Memory’s being the “very essence” of the psyche accounts for
this imperative. This stipulation turns away, as does Williams’s story, from
the Lacanian real as hole or lack. If there is only fraying with difference, we
might also say that there is only loving as becoming real, but then how is it
that we must also account for so much brokenness, deception, misdirection,
errant and irreversible fraying in these processes, when “fraying with
difference” seems to displace the insufficiency of conceptualizing “fraying without
difference”? Thinking about what is being frayed in this differentiating moment
draws me back to CC’s earlier questions about the found/created distinction.

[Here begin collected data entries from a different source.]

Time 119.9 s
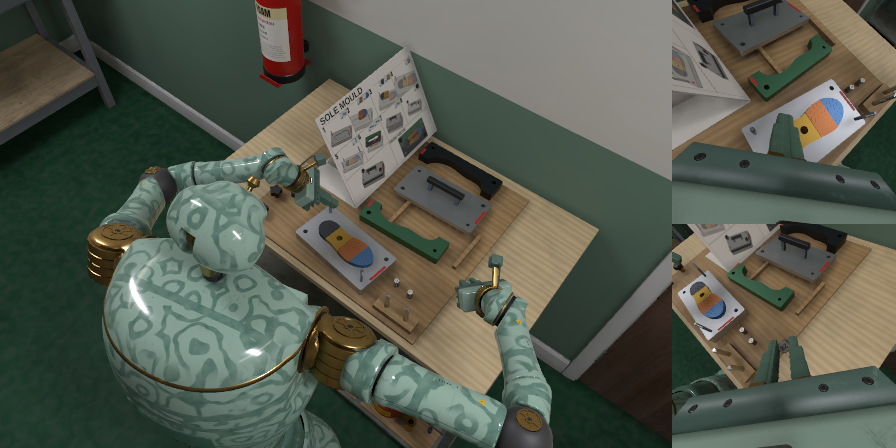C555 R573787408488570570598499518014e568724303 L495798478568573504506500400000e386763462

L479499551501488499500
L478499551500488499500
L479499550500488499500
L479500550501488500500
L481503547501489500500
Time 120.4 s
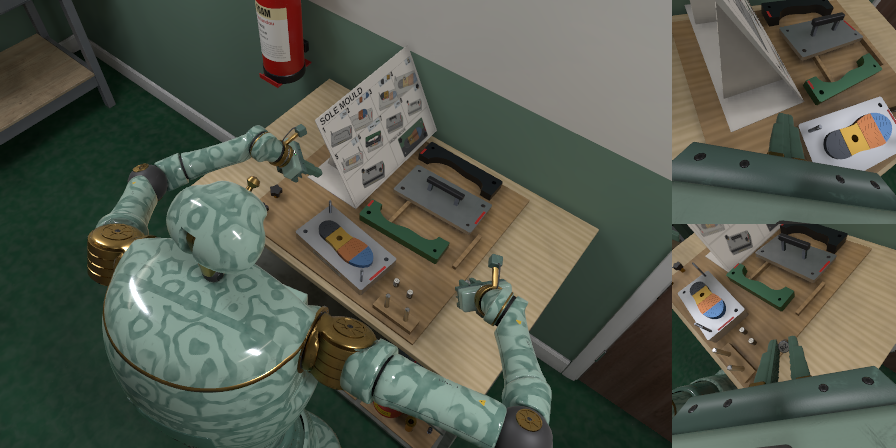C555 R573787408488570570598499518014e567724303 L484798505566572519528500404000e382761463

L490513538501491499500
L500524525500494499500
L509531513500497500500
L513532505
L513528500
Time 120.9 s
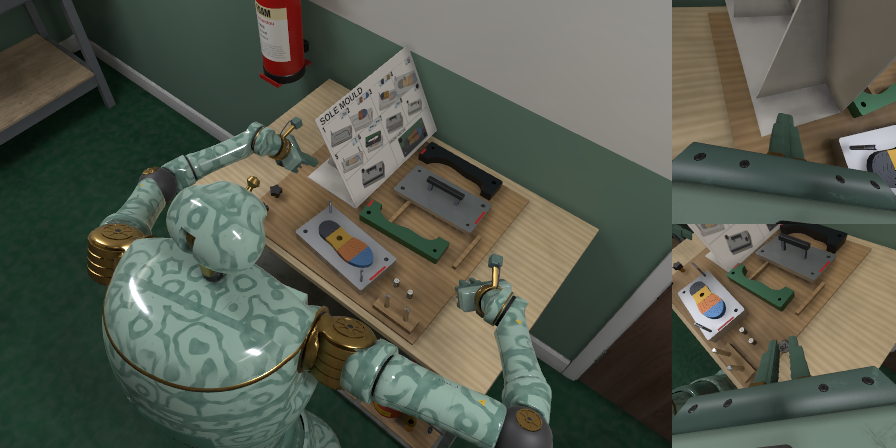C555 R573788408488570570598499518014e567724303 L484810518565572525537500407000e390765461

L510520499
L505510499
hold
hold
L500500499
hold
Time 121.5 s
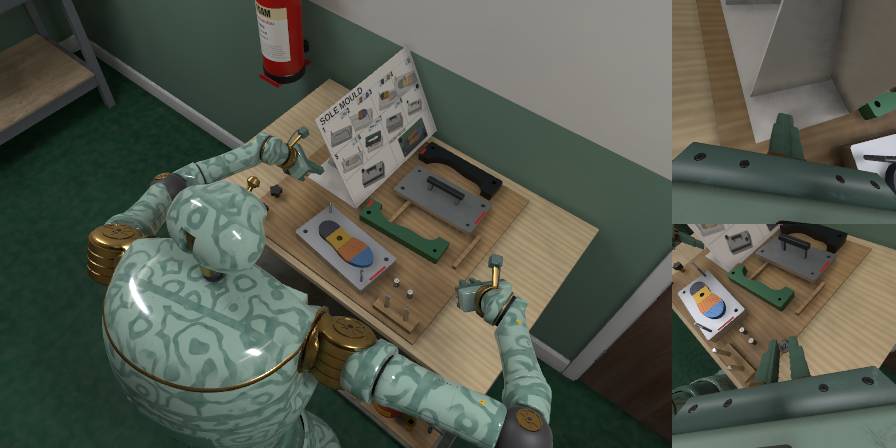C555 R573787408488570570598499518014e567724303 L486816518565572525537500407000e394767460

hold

Perhaps this is a site of violence (in contrast to destructiveness) where there
is played out the demand of this question repeatedly. What if you were to see the
processes repeated, the movement of this repetition, even against the seductive
appearance of it being for the first time? Is this “entity in its own right”
something encountered along the Wegbevorzugung
or not, I wonder? And what is the difference between the “preference of path” (Wegbevorzugung) and “fraying” (Bahnung), the “breaking of a path (Bahn)”?